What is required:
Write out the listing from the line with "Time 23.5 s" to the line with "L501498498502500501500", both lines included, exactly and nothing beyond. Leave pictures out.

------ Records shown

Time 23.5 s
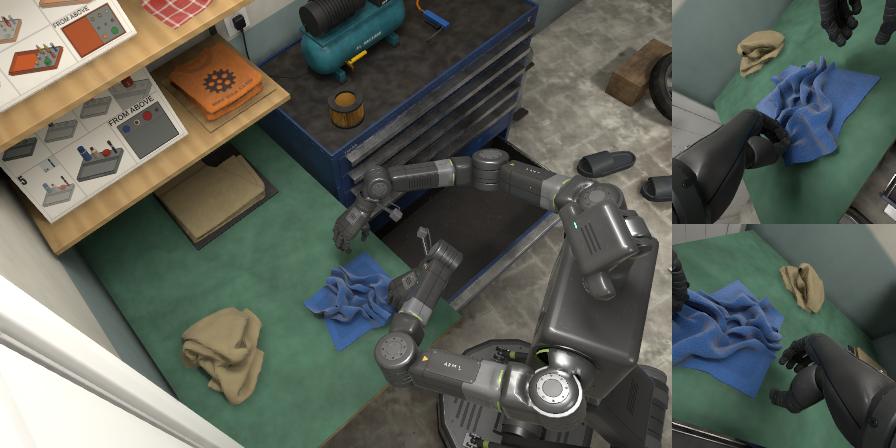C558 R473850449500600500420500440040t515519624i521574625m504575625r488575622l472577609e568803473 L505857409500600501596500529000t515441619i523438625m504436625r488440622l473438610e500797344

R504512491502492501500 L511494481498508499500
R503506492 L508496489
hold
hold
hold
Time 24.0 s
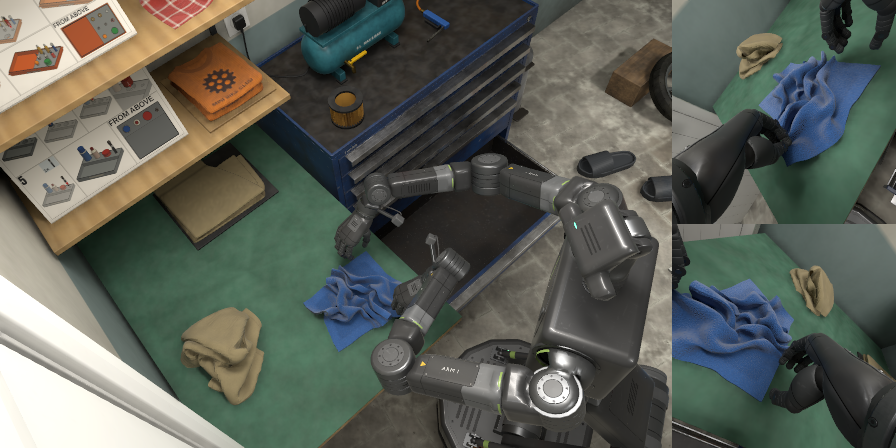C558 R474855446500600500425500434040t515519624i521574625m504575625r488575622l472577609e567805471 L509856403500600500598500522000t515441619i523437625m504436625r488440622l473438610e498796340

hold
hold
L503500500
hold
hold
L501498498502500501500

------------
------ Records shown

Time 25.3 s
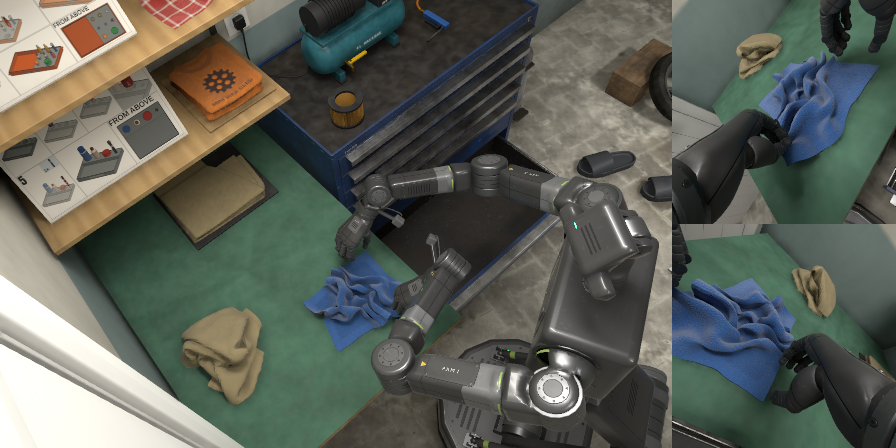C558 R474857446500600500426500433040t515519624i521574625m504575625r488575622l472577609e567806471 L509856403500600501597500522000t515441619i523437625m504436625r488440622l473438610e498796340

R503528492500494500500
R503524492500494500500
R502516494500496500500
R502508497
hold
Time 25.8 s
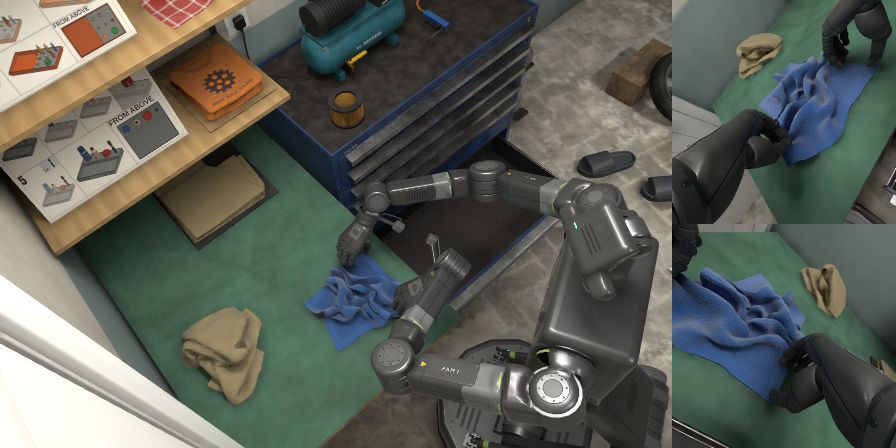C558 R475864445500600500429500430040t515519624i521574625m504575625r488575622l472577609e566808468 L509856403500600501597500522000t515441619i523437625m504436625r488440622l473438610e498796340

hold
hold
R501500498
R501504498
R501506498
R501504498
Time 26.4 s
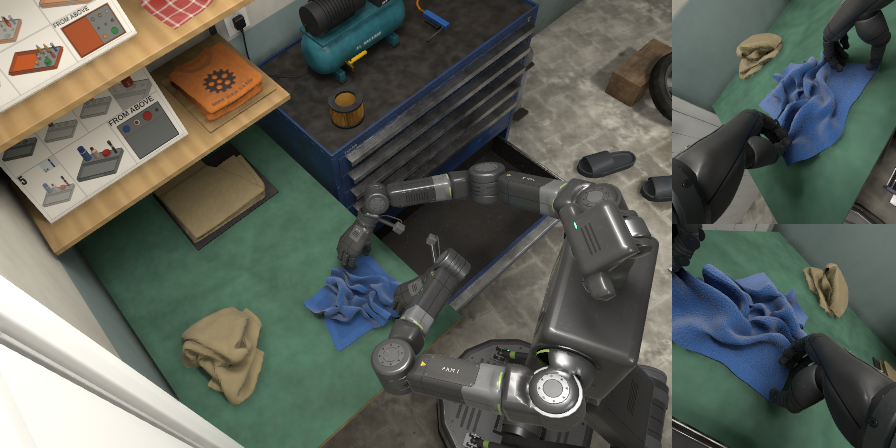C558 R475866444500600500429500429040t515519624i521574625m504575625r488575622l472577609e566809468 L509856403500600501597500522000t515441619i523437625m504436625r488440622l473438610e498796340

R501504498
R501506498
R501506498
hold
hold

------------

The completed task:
Time 23.5 s
C558 R473850449500600500420500440040t515519624i521574625m504575625r488575622l472577609e568803473 L505857409500600501596500529000t515441619i523438625m504436625r488440622l473438610e500797344

R504512491502492501500 L511494481498508499500
R503506492 L508496489
hold
hold
hold
Time 24.0 s
C558 R474855446500600500425500434040t515519624i521574625m504575625r488575622l472577609e567805471 L509856403500600500598500522000t515441619i523437625m504436625r488440622l473438610e498796340

hold
hold
L503500500
hold
hold
L501498498502500501500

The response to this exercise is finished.